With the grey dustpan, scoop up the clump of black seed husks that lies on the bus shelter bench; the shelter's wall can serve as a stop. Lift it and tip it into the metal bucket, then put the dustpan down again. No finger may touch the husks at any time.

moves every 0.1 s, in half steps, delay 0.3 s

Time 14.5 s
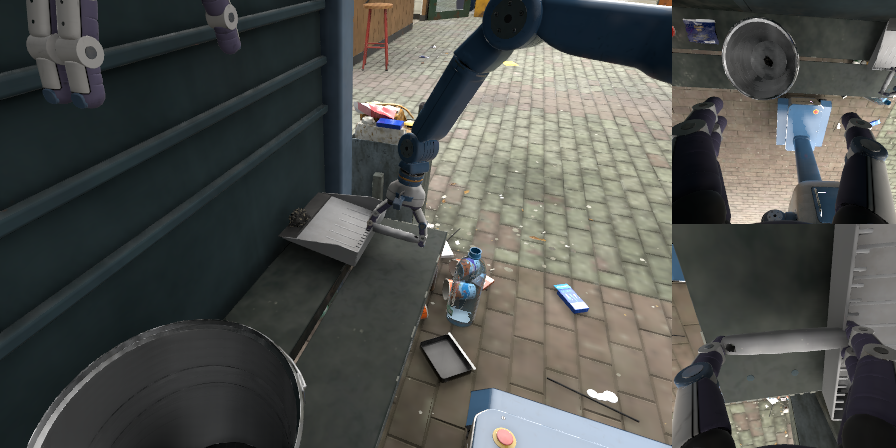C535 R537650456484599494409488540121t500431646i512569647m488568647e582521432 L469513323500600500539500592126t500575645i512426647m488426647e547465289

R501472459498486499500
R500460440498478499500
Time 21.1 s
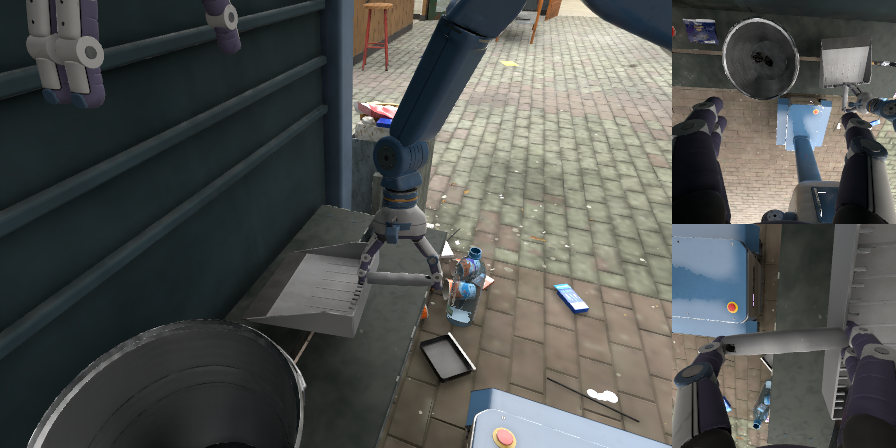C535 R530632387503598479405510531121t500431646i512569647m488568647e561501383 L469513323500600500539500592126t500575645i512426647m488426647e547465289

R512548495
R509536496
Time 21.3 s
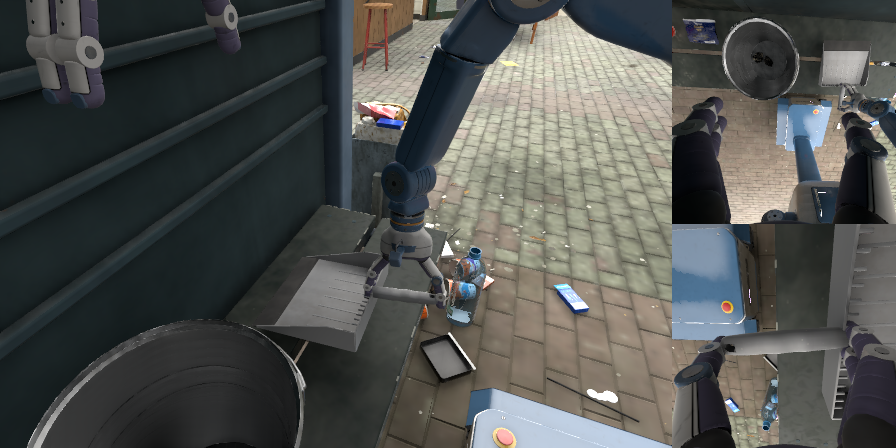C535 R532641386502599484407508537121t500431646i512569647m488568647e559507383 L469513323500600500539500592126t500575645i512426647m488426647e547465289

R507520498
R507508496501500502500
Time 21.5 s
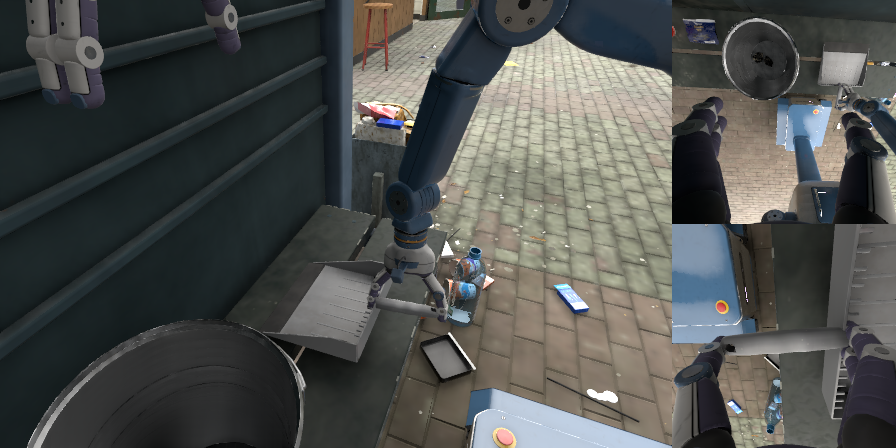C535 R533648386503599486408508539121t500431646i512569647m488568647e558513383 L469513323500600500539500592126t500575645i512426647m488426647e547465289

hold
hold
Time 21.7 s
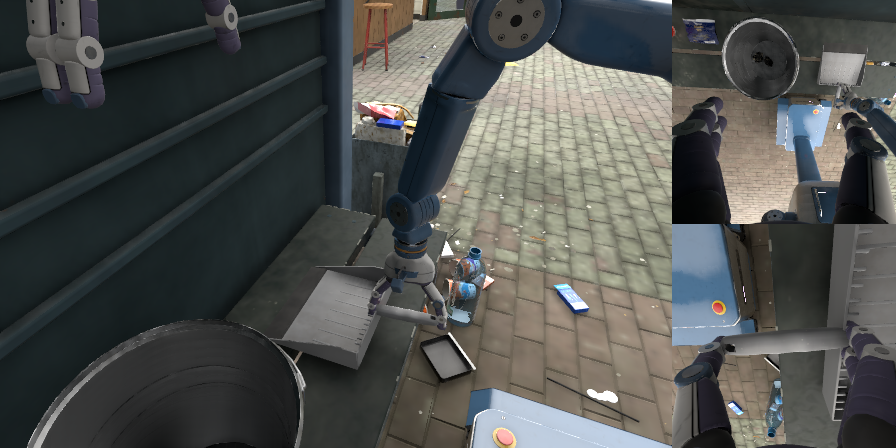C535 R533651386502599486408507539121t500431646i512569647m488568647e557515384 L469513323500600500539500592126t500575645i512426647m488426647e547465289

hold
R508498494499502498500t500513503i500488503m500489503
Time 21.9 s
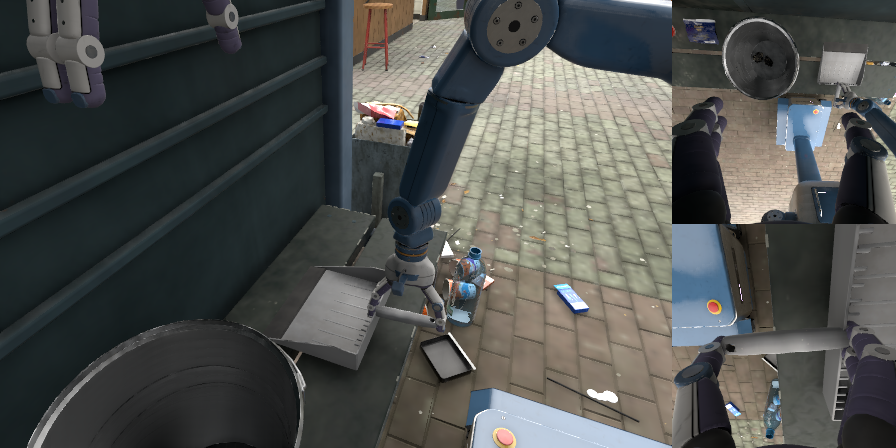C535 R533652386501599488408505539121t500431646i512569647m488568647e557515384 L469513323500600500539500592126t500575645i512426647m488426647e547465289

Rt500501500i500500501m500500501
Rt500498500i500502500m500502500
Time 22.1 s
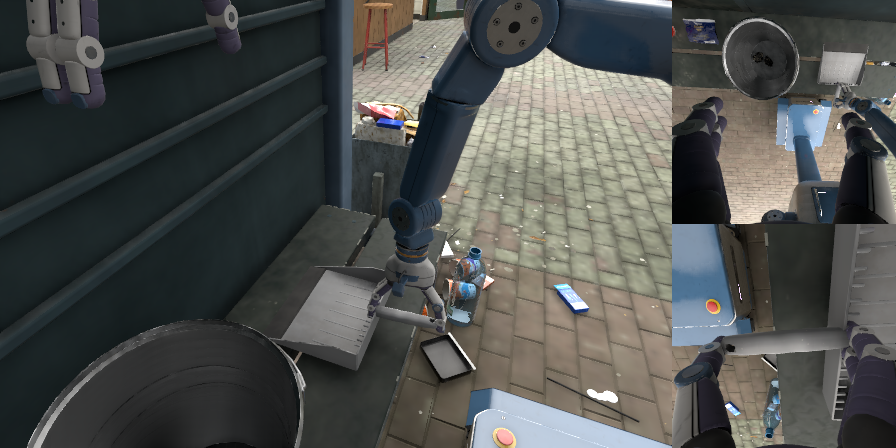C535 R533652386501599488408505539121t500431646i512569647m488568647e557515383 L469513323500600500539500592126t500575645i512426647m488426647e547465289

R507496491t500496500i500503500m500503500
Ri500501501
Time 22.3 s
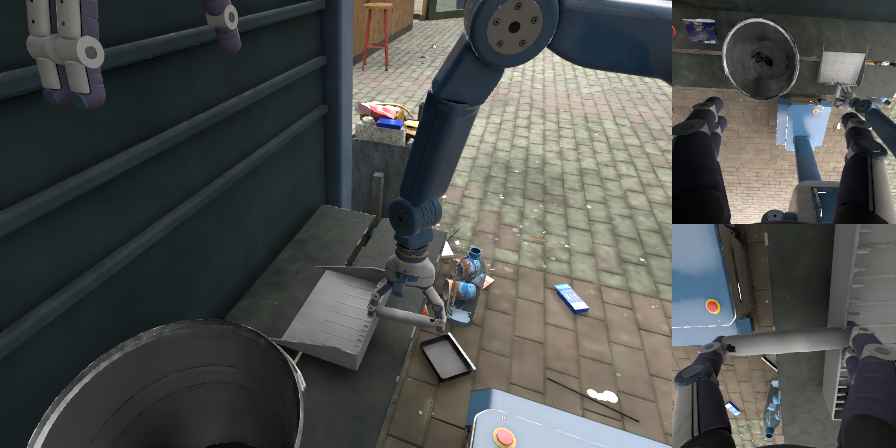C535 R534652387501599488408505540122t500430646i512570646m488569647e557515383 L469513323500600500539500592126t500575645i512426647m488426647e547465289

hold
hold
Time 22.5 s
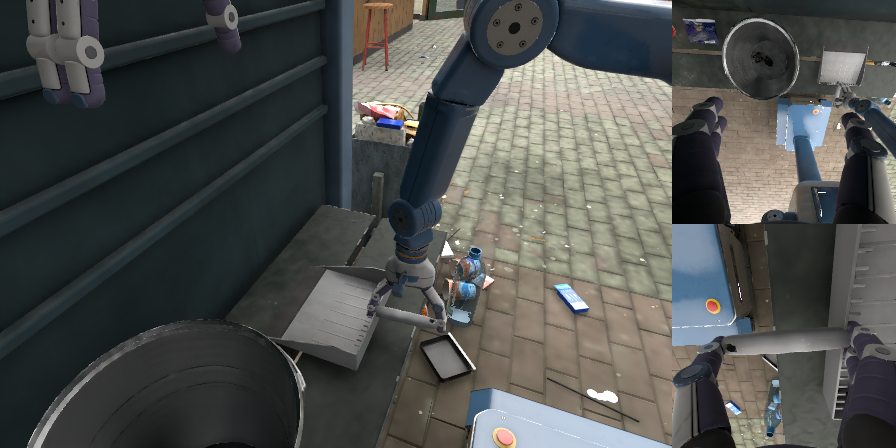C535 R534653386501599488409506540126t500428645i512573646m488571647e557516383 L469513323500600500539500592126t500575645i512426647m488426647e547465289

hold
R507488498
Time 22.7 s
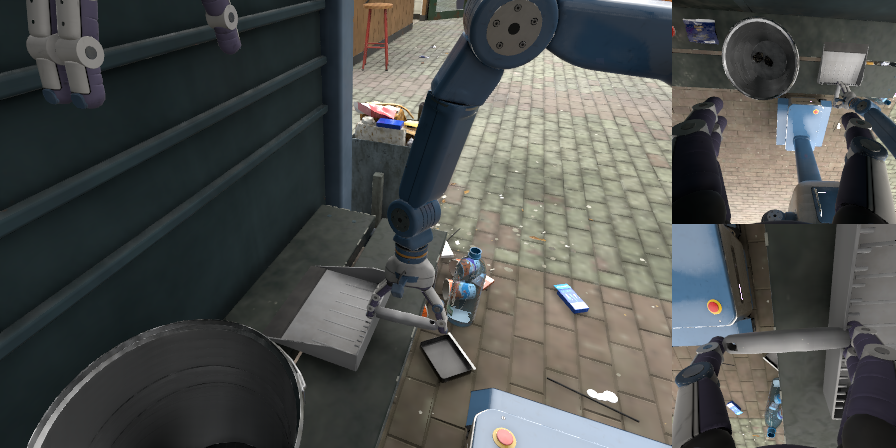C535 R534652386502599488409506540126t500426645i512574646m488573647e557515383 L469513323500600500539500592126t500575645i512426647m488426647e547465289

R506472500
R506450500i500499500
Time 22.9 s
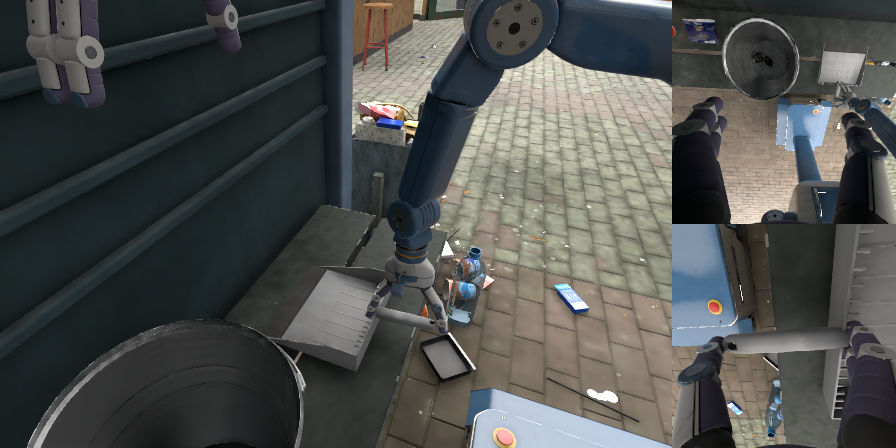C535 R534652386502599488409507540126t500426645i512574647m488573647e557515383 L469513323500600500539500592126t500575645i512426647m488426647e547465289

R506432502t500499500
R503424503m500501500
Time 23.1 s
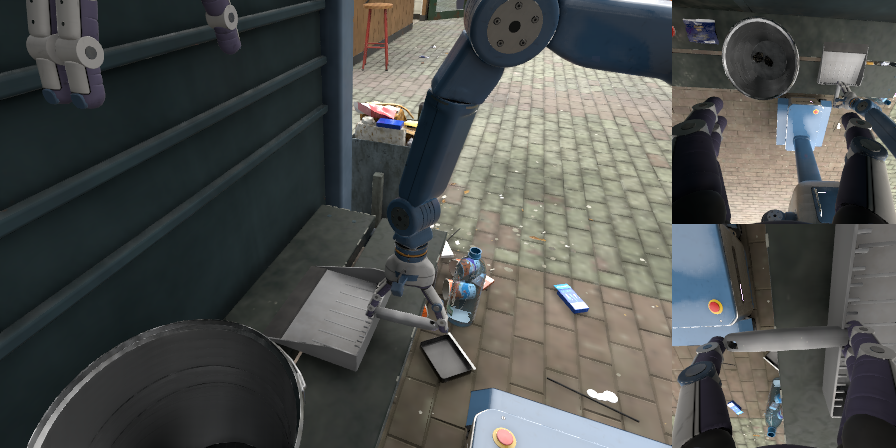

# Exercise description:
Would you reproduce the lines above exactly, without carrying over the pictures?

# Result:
With the grey dustpan, scoop up the clump of black seed husks that lies on the bus shelter bench; the shelter's wall can serve as a stop. Lift it and tip it into the metal bucket, then put the dustpan down again. No finger may touch the husks at any time.

moves every 0.1 s, in half steps, delay 0.3 s

Time 14.5 s
C535 R537650456484599494409488540121t500431646i512569647m488568647e582521432 L469513323500600500539500592126t500575645i512426647m488426647e547465289

R501472459498486499500
R500460440498478499500
Time 21.1 s
C535 R530632387503598479405510531121t500431646i512569647m488568647e561501383 L469513323500600500539500592126t500575645i512426647m488426647e547465289

R512548495
R509536496
Time 21.3 s
C535 R532641386502599484407508537121t500431646i512569647m488568647e559507383 L469513323500600500539500592126t500575645i512426647m488426647e547465289

R507520498
R507508496501500502500
Time 21.5 s
C535 R533648386503599486408508539121t500431646i512569647m488568647e558513383 L469513323500600500539500592126t500575645i512426647m488426647e547465289

hold
hold
Time 21.7 s
C535 R533651386502599486408507539121t500431646i512569647m488568647e557515384 L469513323500600500539500592126t500575645i512426647m488426647e547465289

hold
R508498494499502498500t500513503i500488503m500489503
Time 21.9 s
C535 R533652386501599488408505539121t500431646i512569647m488568647e557515384 L469513323500600500539500592126t500575645i512426647m488426647e547465289

Rt500501500i500500501m500500501
Rt500498500i500502500m500502500
Time 22.1 s
C535 R533652386501599488408505539121t500431646i512569647m488568647e557515383 L469513323500600500539500592126t500575645i512426647m488426647e547465289

R507496491t500496500i500503500m500503500
Ri500501501
Time 22.3 s
C535 R534652387501599488408505540122t500430646i512570646m488569647e557515383 L469513323500600500539500592126t500575645i512426647m488426647e547465289

hold
hold
Time 22.5 s
C535 R534653386501599488409506540126t500428645i512573646m488571647e557516383 L469513323500600500539500592126t500575645i512426647m488426647e547465289

hold
R507488498
Time 22.7 s
C535 R534652386502599488409506540126t500426645i512574646m488573647e557515383 L469513323500600500539500592126t500575645i512426647m488426647e547465289

R506472500
R506450500i500499500
Time 22.9 s
C535 R534652386502599488409507540126t500426645i512574647m488573647e557515383 L469513323500600500539500592126t500575645i512426647m488426647e547465289

R506432502t500499500
R503424503m500501500
Time 23.1 s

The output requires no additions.